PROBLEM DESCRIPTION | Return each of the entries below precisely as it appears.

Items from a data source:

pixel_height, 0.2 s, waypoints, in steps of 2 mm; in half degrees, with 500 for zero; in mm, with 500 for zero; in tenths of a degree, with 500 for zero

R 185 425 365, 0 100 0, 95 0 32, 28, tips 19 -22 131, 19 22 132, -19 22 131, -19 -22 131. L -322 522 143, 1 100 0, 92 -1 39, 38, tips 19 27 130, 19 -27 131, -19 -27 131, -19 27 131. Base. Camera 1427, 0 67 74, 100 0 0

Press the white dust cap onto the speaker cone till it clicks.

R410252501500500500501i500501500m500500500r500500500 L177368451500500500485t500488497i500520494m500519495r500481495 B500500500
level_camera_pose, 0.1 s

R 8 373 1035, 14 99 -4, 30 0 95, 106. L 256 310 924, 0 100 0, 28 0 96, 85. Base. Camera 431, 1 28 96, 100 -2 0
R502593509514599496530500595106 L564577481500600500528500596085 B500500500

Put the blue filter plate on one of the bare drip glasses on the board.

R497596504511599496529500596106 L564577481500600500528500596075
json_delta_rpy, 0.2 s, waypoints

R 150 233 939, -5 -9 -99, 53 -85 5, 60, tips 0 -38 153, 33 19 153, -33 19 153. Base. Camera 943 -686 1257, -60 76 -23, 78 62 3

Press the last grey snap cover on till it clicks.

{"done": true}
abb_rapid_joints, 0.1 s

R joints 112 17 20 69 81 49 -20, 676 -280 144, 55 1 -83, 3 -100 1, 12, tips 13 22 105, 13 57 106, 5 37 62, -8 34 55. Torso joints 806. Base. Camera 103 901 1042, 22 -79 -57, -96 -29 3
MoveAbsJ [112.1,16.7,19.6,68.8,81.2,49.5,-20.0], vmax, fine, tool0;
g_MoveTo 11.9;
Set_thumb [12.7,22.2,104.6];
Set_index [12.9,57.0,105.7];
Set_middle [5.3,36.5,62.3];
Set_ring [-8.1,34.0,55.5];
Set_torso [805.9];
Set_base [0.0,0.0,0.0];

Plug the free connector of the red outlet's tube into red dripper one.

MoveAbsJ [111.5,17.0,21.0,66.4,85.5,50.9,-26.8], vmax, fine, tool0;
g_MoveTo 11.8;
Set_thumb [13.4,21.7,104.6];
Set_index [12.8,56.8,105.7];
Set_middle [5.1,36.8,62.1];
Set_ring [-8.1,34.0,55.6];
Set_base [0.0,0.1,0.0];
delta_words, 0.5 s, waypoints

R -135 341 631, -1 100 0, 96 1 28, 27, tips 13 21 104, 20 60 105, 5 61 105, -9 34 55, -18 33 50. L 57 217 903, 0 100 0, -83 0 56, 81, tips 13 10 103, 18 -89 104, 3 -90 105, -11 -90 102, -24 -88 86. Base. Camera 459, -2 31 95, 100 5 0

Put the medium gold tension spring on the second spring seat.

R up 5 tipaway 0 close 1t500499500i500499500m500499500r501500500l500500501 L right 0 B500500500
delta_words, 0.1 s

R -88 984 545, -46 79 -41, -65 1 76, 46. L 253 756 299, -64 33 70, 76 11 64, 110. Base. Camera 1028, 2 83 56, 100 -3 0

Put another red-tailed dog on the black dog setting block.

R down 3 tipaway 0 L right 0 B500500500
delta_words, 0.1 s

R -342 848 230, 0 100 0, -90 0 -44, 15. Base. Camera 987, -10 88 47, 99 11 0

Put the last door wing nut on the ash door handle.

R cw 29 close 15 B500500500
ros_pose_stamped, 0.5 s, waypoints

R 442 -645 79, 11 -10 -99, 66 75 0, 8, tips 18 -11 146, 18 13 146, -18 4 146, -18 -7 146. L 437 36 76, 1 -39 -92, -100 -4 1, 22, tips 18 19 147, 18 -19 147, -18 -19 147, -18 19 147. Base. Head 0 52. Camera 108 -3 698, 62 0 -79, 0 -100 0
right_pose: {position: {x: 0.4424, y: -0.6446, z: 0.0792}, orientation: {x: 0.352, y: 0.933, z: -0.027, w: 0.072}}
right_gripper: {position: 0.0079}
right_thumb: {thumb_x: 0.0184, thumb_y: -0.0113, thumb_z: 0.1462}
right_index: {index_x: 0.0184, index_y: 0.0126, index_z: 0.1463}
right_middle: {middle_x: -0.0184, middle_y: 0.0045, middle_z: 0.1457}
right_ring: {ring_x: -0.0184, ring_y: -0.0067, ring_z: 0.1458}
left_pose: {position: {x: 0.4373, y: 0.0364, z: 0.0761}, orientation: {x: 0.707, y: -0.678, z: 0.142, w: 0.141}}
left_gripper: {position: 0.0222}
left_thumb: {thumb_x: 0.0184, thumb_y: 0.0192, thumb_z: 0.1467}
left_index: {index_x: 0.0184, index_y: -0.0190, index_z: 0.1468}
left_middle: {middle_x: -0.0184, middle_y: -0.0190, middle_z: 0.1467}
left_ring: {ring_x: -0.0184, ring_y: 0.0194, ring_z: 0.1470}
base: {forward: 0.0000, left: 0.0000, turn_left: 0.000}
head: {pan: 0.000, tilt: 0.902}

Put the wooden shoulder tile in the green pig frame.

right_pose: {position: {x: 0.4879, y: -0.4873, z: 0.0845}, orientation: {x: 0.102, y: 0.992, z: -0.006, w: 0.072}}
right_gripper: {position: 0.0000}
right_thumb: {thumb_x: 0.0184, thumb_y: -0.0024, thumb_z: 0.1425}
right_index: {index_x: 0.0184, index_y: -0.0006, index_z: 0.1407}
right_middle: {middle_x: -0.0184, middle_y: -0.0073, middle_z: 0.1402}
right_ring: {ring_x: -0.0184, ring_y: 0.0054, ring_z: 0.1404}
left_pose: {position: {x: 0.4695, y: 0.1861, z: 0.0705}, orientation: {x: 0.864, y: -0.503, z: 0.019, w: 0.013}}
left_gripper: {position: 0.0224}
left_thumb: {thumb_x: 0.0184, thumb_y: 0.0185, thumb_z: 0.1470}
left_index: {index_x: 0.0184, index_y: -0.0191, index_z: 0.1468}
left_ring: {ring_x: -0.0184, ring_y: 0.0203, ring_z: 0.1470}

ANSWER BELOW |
pixel_height, 0.2 s, waypoints, in steps of 2 mm; in half degrees, with 500 for zero; in mm, with 500 for zero; in tenths of a degree, with 500 for zero

R 185 425 365, 0 100 0, 95 0 32, 28, tips 19 -22 131, 19 22 132, -19 22 131, -19 -22 131. L -322 522 143, 1 100 0, 92 -1 39, 38, tips 19 27 130, 19 -27 131, -19 -27 131, -19 27 131. Base. Camera 1427, 0 67 74, 100 0 0

Press the white dust cap onto the speaker cone till it clicks.

R410252501500500500501i500501500m500500500r500500500 L177368451500500500485t500488497i500520494m500519495r500481495 B500500500
level_camera_pose, 0.1 s

R 8 373 1035, 14 99 -4, 30 0 95, 106. L 256 310 924, 0 100 0, 28 0 96, 85. Base. Camera 431, 1 28 96, 100 -2 0
R502593509514599496530500595106 L564577481500600500528500596085 B500500500

Put the blue filter plate on one of the bare drip glasses on the board.

R497596504511599496529500596106 L564577481500600500528500596075
json_delta_rpy, 0.2 s, waypoints

R 150 233 939, -5 -9 -99, 53 -85 5, 60, tips 0 -38 153, 33 19 153, -33 19 153. Base. Camera 943 -686 1257, -60 76 -23, 78 62 3

Press the last grey snap cover on till it clicks.

{"done": true}
abb_rapid_joints, 0.1 s

R joints 112 17 20 69 81 49 -20, 676 -280 144, 55 1 -83, 3 -100 1, 12, tips 13 22 105, 13 57 106, 5 37 62, -8 34 55. Torso joints 806. Base. Camera 103 901 1042, 22 -79 -57, -96 -29 3
MoveAbsJ [112.1,16.7,19.6,68.8,81.2,49.5,-20.0], vmax, fine, tool0;
g_MoveTo 11.9;
Set_thumb [12.7,22.2,104.6];
Set_index [12.9,57.0,105.7];
Set_middle [5.3,36.5,62.3];
Set_ring [-8.1,34.0,55.5];
Set_torso [805.9];
Set_base [0.0,0.0,0.0];

Plug the free connector of the red outlet's tube into red dripper one.

MoveAbsJ [111.5,17.0,21.0,66.4,85.5,50.9,-26.8], vmax, fine, tool0;
g_MoveTo 11.8;
Set_thumb [13.4,21.7,104.6];
Set_index [12.8,56.8,105.7];
Set_middle [5.1,36.8,62.1];
Set_ring [-8.1,34.0,55.6];
Set_base [0.0,0.1,0.0];
delta_words, 0.5 s, waypoints

R -135 341 631, -1 100 0, 96 1 28, 27, tips 13 21 104, 20 60 105, 5 61 105, -9 34 55, -18 33 50. L 57 217 903, 0 100 0, -83 0 56, 81, tips 13 10 103, 18 -89 104, 3 -90 105, -11 -90 102, -24 -88 86. Base. Camera 459, -2 31 95, 100 5 0

Put the medium gold tension spring on the second spring seat.

R up 5 tipaway 0 close 1t500499500i500499500m500499500r501500500l500500501 L right 0 B500500500
delta_words, 0.1 s

R -88 984 545, -46 79 -41, -65 1 76, 46. L 253 756 299, -64 33 70, 76 11 64, 110. Base. Camera 1028, 2 83 56, 100 -3 0

Put another red-tailed dog on the black dog setting block.

R down 3 tipaway 0 L right 0 B500500500
delta_words, 0.1 s

R -342 848 230, 0 100 0, -90 0 -44, 15. Base. Camera 987, -10 88 47, 99 11 0

Put the last door wing nut on the ash door handle.

R cw 29 close 15 B500500500
ros_pose_stamped, 0.5 s, waypoints

R 442 -645 79, 11 -10 -99, 66 75 0, 8, tips 18 -11 146, 18 13 146, -18 4 146, -18 -7 146. L 437 36 76, 1 -39 -92, -100 -4 1, 22, tips 18 19 147, 18 -19 147, -18 -19 147, -18 19 147. Base. Head 0 52. Camera 108 -3 698, 62 0 -79, 0 -100 0
right_pose: {position: {x: 0.4424, y: -0.6446, z: 0.0792}, orientation: {x: 0.352, y: 0.933, z: -0.027, w: 0.072}}
right_gripper: {position: 0.0079}
right_thumb: {thumb_x: 0.0184, thumb_y: -0.0113, thumb_z: 0.1462}
right_index: {index_x: 0.0184, index_y: 0.0126, index_z: 0.1463}
right_middle: {middle_x: -0.0184, middle_y: 0.0045, middle_z: 0.1457}
right_ring: {ring_x: -0.0184, ring_y: -0.0067, ring_z: 0.1458}
left_pose: {position: {x: 0.4373, y: 0.0364, z: 0.0761}, orientation: {x: 0.707, y: -0.678, z: 0.142, w: 0.141}}
left_gripper: {position: 0.0222}
left_thumb: {thumb_x: 0.0184, thumb_y: 0.0192, thumb_z: 0.1467}
left_index: {index_x: 0.0184, index_y: -0.0190, index_z: 0.1468}
left_middle: {middle_x: -0.0184, middle_y: -0.0190, middle_z: 0.1467}
left_ring: {ring_x: -0.0184, ring_y: 0.0194, ring_z: 0.1470}
base: {forward: 0.0000, left: 0.0000, turn_left: 0.000}
head: {pan: 0.000, tilt: 0.902}

Put the wooden shoulder tile in the green pig frame.

right_pose: {position: {x: 0.4879, y: -0.4873, z: 0.0845}, orientation: {x: 0.102, y: 0.992, z: -0.006, w: 0.072}}
right_gripper: {position: 0.0000}
right_thumb: {thumb_x: 0.0184, thumb_y: -0.0024, thumb_z: 0.1425}
right_index: {index_x: 0.0184, index_y: -0.0006, index_z: 0.1407}
right_middle: {middle_x: -0.0184, middle_y: -0.0073, middle_z: 0.1402}
right_ring: {ring_x: -0.0184, ring_y: 0.0054, ring_z: 0.1404}
left_pose: {position: {x: 0.4695, y: 0.1861, z: 0.0705}, orientation: {x: 0.864, y: -0.503, z: 0.019, w: 0.013}}
left_gripper: {position: 0.0224}
left_thumb: {thumb_x: 0.0184, thumb_y: 0.0185, thumb_z: 0.1470}
left_index: {index_x: 0.0184, index_y: -0.0191, index_z: 0.1468}
left_ring: {ring_x: -0.0184, ring_y: 0.0203, ring_z: 0.1470}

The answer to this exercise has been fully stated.